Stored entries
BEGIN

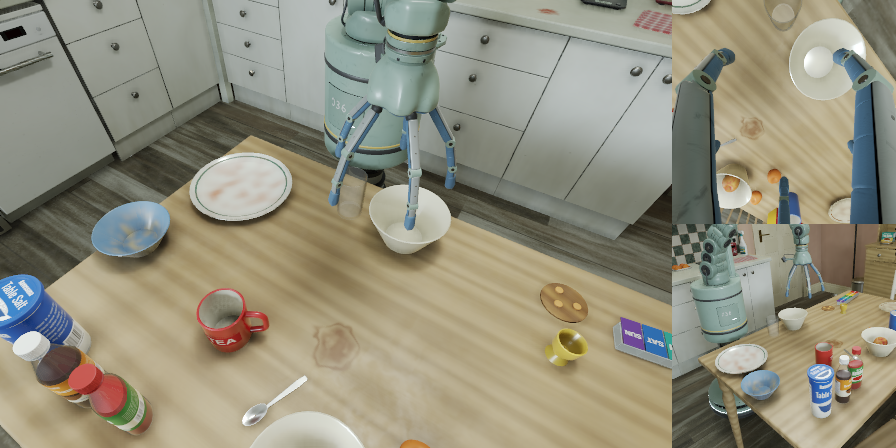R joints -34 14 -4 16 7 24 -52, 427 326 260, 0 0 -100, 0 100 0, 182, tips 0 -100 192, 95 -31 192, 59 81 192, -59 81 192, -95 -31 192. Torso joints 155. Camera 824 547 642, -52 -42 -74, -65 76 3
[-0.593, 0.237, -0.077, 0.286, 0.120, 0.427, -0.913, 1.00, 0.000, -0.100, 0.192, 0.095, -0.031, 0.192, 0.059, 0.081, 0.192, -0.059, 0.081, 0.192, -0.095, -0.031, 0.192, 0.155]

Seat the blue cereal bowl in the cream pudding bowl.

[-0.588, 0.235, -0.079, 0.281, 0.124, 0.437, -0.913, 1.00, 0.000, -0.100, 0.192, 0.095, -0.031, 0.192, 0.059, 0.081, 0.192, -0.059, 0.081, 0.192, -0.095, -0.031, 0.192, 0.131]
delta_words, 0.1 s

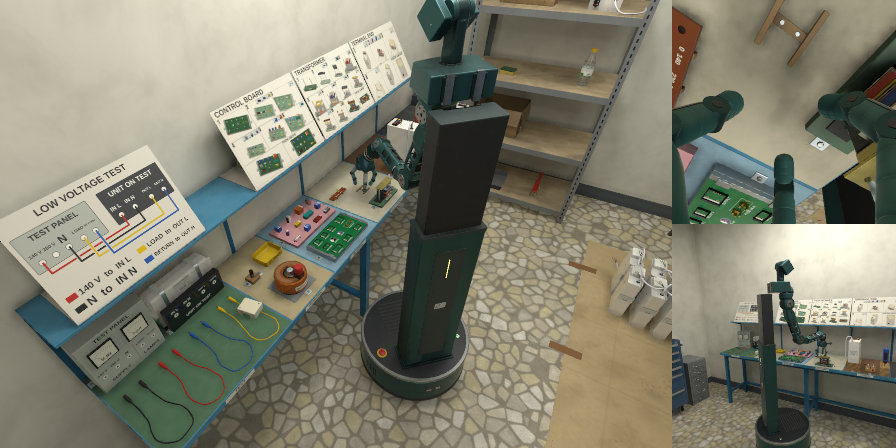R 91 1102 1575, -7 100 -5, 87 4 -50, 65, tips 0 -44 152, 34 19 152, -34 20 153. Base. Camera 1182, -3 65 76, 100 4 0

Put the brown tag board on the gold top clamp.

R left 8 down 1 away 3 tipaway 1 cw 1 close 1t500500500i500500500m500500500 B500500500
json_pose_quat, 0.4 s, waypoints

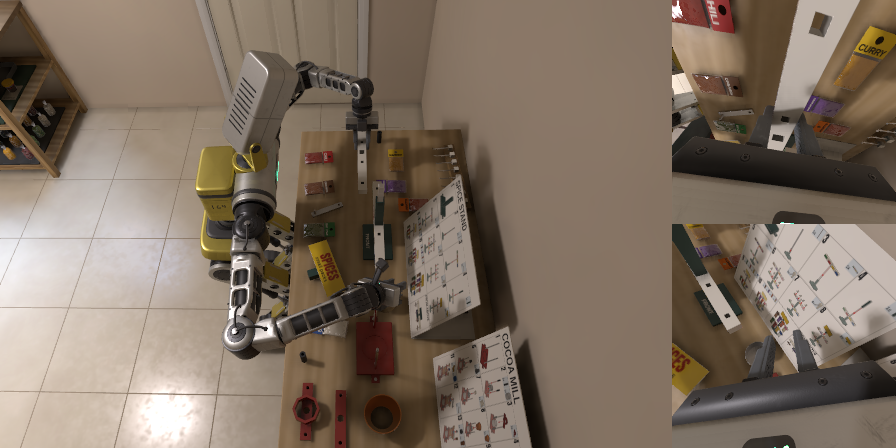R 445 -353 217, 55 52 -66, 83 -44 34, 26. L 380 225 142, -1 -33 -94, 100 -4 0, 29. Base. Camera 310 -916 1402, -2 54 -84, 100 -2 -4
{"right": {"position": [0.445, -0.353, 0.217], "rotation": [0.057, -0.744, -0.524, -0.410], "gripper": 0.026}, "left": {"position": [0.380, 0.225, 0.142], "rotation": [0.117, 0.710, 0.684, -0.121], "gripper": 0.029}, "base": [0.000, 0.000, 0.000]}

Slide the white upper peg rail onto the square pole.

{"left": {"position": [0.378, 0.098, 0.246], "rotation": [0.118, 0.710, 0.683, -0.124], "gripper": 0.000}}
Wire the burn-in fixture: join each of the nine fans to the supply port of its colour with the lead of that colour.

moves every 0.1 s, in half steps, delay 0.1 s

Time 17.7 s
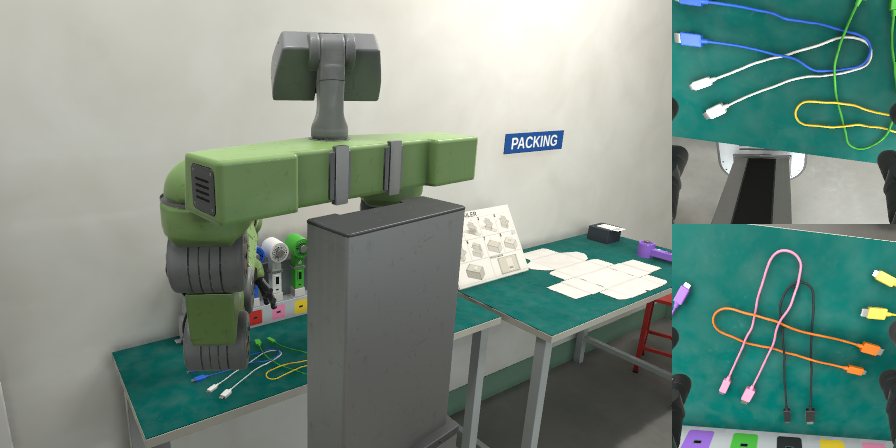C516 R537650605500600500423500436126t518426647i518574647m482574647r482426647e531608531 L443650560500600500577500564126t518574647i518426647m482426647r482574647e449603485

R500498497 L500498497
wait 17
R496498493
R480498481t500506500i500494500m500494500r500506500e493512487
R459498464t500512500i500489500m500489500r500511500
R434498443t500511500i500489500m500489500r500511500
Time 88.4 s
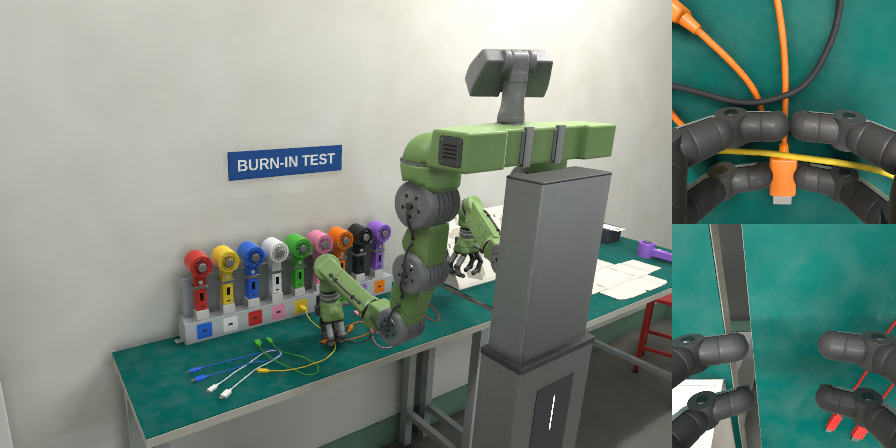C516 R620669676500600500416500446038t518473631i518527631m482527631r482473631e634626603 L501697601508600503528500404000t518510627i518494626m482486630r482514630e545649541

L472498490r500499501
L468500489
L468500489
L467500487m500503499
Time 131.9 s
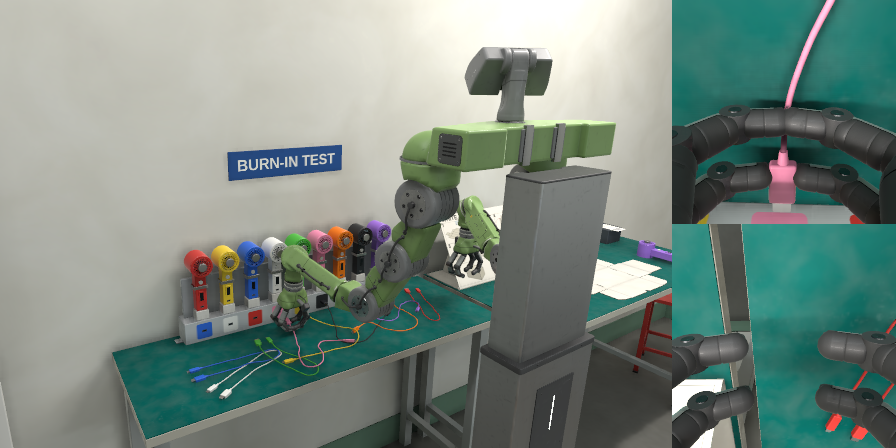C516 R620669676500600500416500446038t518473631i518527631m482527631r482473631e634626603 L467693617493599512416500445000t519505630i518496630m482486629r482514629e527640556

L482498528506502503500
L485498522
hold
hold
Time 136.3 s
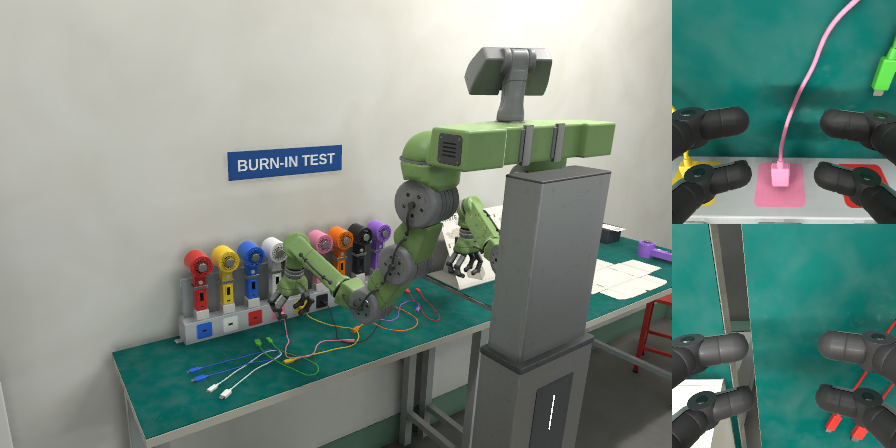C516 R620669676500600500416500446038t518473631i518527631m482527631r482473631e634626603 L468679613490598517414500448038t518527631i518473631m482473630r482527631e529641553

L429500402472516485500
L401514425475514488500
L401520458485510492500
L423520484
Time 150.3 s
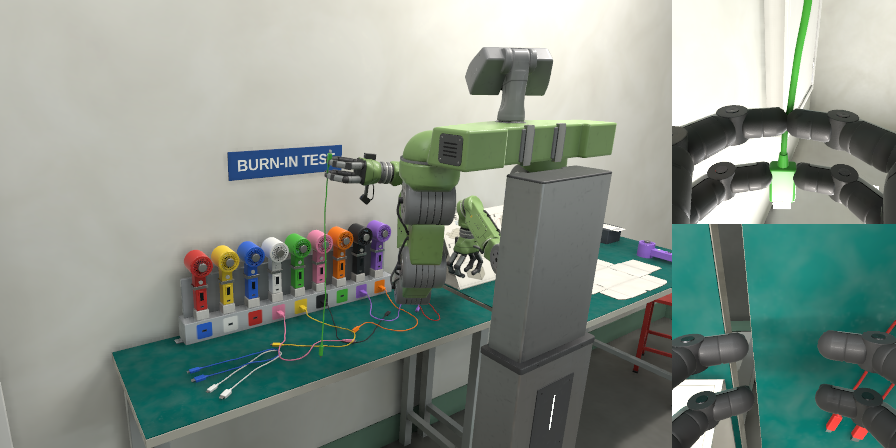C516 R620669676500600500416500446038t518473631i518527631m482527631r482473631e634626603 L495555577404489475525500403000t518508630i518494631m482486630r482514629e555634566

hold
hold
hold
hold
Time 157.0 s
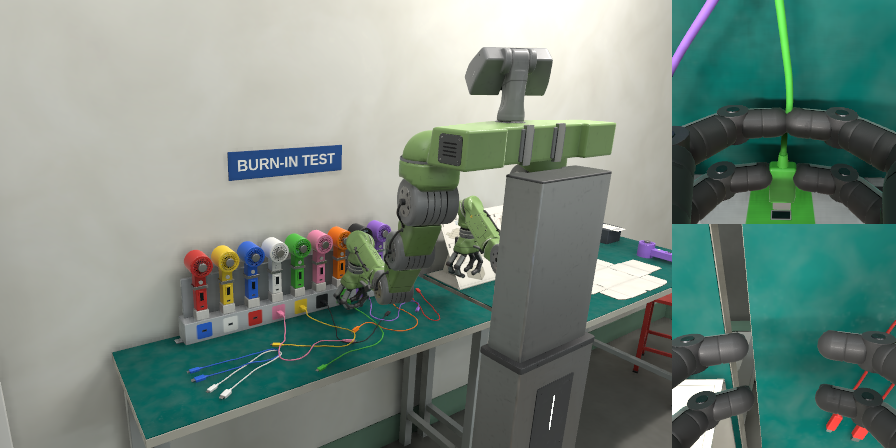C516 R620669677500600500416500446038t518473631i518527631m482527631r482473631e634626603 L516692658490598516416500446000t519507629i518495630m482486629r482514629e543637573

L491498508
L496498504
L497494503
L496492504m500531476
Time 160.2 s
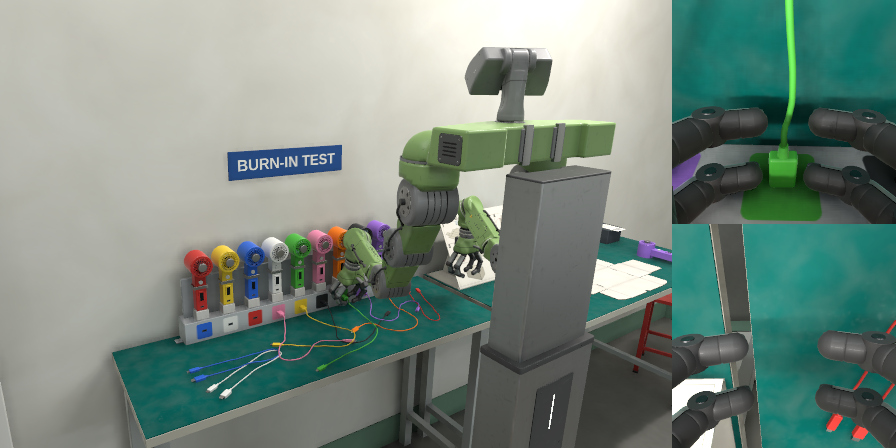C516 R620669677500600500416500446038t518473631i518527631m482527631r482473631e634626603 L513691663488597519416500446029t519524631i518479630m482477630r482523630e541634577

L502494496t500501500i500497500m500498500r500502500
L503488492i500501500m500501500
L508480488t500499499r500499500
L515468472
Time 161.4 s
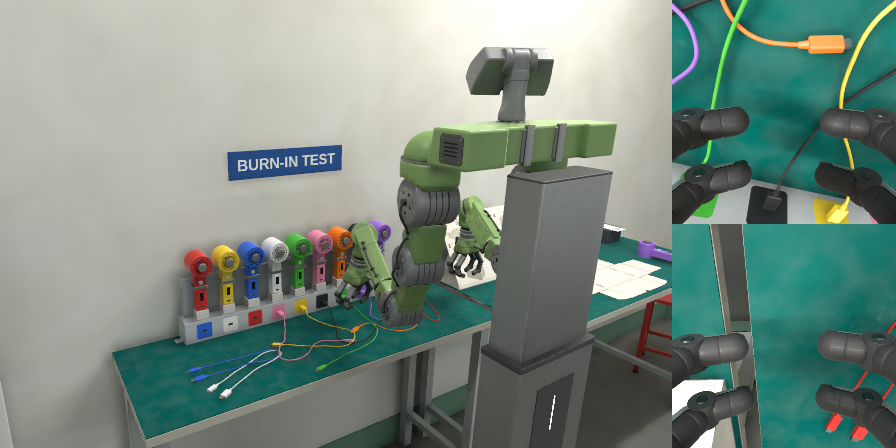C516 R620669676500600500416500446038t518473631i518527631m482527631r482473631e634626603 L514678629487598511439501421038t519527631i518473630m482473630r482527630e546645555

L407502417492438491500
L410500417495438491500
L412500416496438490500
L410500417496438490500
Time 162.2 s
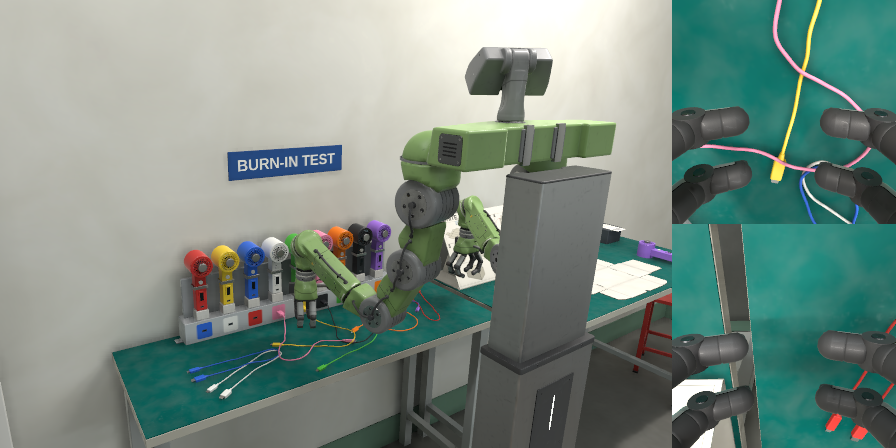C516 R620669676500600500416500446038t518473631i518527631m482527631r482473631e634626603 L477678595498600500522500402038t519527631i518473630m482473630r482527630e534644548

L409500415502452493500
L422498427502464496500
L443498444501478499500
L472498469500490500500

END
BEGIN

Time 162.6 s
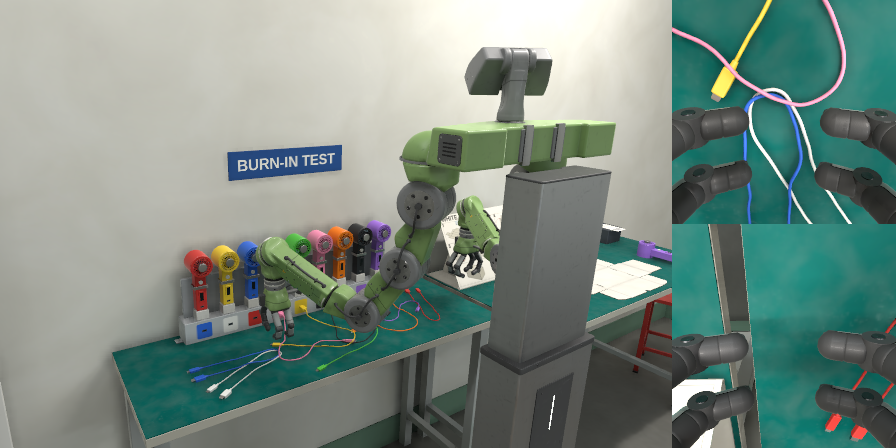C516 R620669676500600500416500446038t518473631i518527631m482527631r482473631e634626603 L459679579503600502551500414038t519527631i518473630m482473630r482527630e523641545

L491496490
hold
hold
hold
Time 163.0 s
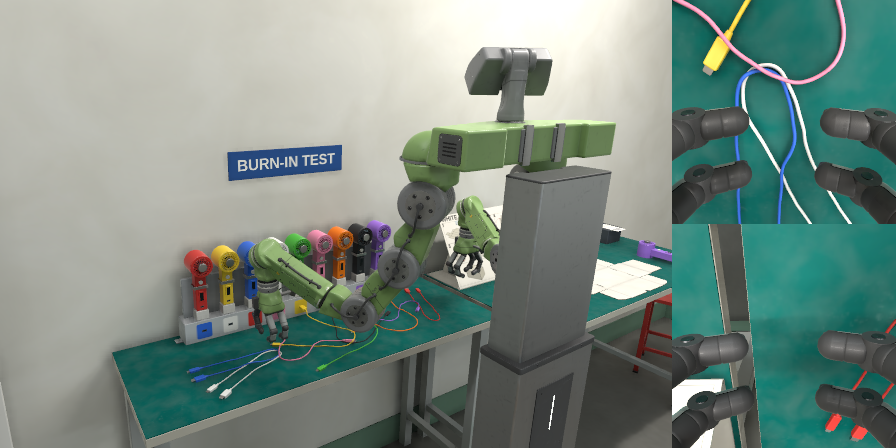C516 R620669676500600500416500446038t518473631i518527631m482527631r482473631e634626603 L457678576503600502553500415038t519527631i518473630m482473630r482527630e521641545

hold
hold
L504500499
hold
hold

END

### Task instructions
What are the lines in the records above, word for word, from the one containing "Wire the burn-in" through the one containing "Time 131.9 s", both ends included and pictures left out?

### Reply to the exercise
Wire the burn-in fixture: join each of the nine fans to the supply port of its colour with the lead of that colour.

moves every 0.1 s, in half steps, delay 0.1 s

Time 17.7 s
C516 R537650605500600500423500436126t518426647i518574647m482574647r482426647e531608531 L443650560500600500577500564126t518574647i518426647m482426647r482574647e449603485

R500498497 L500498497
wait 17
R496498493
R480498481t500506500i500494500m500494500r500506500e493512487
R459498464t500512500i500489500m500489500r500511500
R434498443t500511500i500489500m500489500r500511500
Time 88.4 s
C516 R620669676500600500416500446038t518473631i518527631m482527631r482473631e634626603 L501697601508600503528500404000t518510627i518494626m482486630r482514630e545649541

L472498490r500499501
L468500489
L468500489
L467500487m500503499
Time 131.9 s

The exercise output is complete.